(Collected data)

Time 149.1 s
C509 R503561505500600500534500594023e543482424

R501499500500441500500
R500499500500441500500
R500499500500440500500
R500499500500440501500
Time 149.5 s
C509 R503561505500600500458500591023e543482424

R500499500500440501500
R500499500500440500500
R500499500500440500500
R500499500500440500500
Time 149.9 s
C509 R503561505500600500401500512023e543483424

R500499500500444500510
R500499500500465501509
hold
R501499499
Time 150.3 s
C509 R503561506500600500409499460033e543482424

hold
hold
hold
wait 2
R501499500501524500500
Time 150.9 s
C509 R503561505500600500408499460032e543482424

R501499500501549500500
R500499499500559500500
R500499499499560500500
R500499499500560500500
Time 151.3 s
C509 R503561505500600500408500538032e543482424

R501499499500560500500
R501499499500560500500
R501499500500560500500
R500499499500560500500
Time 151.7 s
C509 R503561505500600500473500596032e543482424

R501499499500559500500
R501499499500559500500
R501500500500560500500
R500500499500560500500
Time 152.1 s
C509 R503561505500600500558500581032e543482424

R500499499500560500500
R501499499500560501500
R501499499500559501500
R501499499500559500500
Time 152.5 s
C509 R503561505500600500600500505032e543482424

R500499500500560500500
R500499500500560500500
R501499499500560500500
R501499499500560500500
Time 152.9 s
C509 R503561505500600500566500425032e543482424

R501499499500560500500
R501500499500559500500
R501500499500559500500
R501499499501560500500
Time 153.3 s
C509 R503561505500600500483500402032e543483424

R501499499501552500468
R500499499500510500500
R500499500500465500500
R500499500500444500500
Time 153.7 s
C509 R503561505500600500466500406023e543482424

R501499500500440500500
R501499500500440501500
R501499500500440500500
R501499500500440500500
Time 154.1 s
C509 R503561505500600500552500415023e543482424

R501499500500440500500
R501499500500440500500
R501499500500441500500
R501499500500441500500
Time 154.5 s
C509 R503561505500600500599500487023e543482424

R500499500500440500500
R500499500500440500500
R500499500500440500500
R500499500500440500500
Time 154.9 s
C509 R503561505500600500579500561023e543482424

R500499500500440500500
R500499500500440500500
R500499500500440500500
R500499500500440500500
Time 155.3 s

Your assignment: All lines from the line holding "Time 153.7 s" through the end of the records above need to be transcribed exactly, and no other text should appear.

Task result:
Time 153.7 s
C509 R503561505500600500466500406023e543482424

R501499500500440500500
R501499500500440501500
R501499500500440500500
R501499500500440500500
Time 154.1 s
C509 R503561505500600500552500415023e543482424

R501499500500440500500
R501499500500440500500
R501499500500441500500
R501499500500441500500
Time 154.5 s
C509 R503561505500600500599500487023e543482424

R500499500500440500500
R500499500500440500500
R500499500500440500500
R500499500500440500500
Time 154.9 s
C509 R503561505500600500579500561023e543482424

R500499500500440500500
R500499500500440500500
R500499500500440500500
R500499500500440500500
Time 155.3 s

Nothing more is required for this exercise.